私立秀麗華美学園
周りが女子ばっかだから隙ができる?

けっ、と思った。けっ。ばかにすんなよ。こちとら片思い10年目に突入しようとしてるんだからな。自虐だよ。

大体俺に隙ができたからって、そこにつけこもうとする物好きな女子がいるはずない。
自分のうだつの上がらなさとかぱっとしない加減とかは本田に言われなくたってわかっている。

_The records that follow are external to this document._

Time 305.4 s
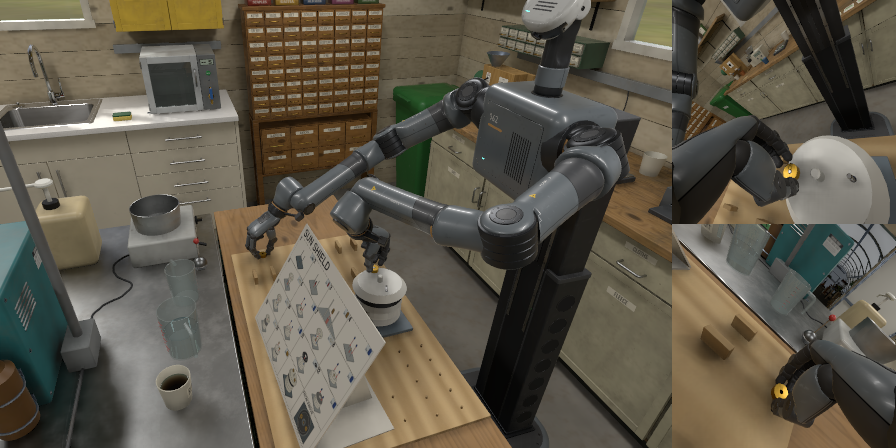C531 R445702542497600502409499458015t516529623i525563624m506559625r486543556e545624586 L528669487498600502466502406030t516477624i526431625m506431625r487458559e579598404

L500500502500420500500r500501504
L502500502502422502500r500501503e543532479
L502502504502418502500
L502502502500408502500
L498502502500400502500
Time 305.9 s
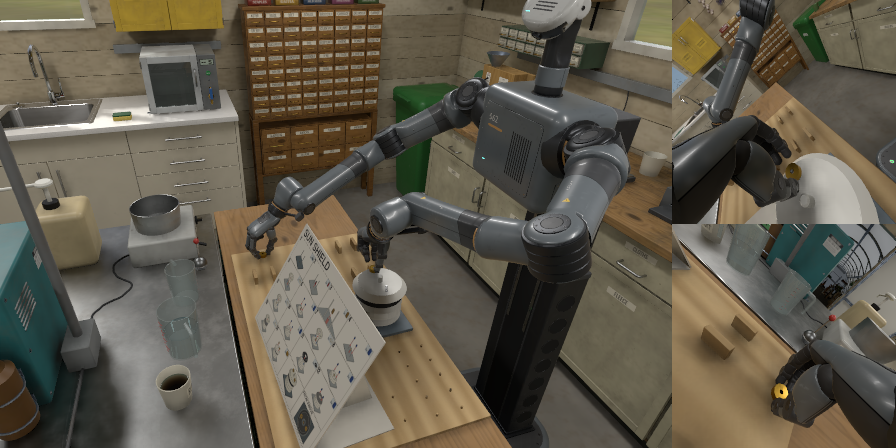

亜美子さんの推測も気にするだけ無駄だな、と結論づけたところだったのだが。


「女子ばっかね、調理パート」


そんなタイミングでゆうかに言われると、どうしても動揺してしまった。

食堂で、久しぶりに4人で夜ごはんを食べていた時だ。
咲と雄吾の会話が途切れた時にゆうかはぽつりと言った。


「あ、でもやっぱ、みんな料理はできなさそうだった」

「へえ、そうなん? あたしもひとのこと言えんけど」

「わたしもね」

「……解せん」


山菜定食を食べる雄吾が呟いた。もうなんか50歳ぐらい年齢さば読んでんじゃねーかなこいつ。

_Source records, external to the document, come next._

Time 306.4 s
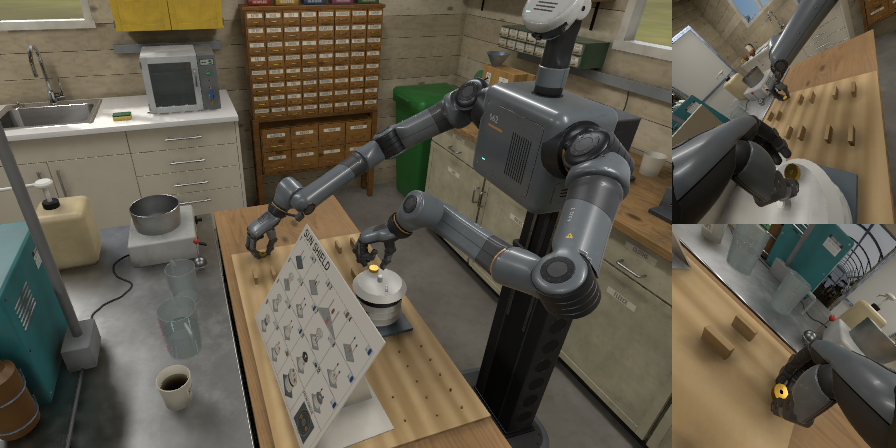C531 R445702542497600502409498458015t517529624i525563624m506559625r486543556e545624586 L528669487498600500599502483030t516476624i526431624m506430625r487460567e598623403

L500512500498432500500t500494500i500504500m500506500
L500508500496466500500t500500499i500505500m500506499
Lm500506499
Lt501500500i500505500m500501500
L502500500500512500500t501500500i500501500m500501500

「バイオリンやバレエより、よっぽど実用的だと思うのだが」

「……耳に痛いわ」

「あたしはどっちもやめてもーたけど」

「料理って発表会とかねーもんな」

「ああそっか、ひとに自慢できな意味ないっていう」

「家にはコックいるから出番ねーし」

「馬鹿馬鹿しいな。今更だが」


雄吾が料理をできるのはなんと父親に習ったからだと言う。

雄治朗さんのことだから、きっと家族に手料理ふるまったりしてるんだろうな。子育ての方針までイケメンだ。


「まあよかったやん、女の子だらけで華やかでさー」

「あー、うん」


否定するのも変だし別に咲はそういう意味で言っているわけではないはずなので、軽く返す。


「試作来週なんだってな。がんばれよ」

「うん」


――最近4人でいる時、ゆうかは口数が少なかった。

出方をお互いうかがっているような妙な空気は確かにあって、そもそもの原因からして俺が出るべきだとは思っていたけど。


もう少し、頑張ってからにしようと思うようになっていた。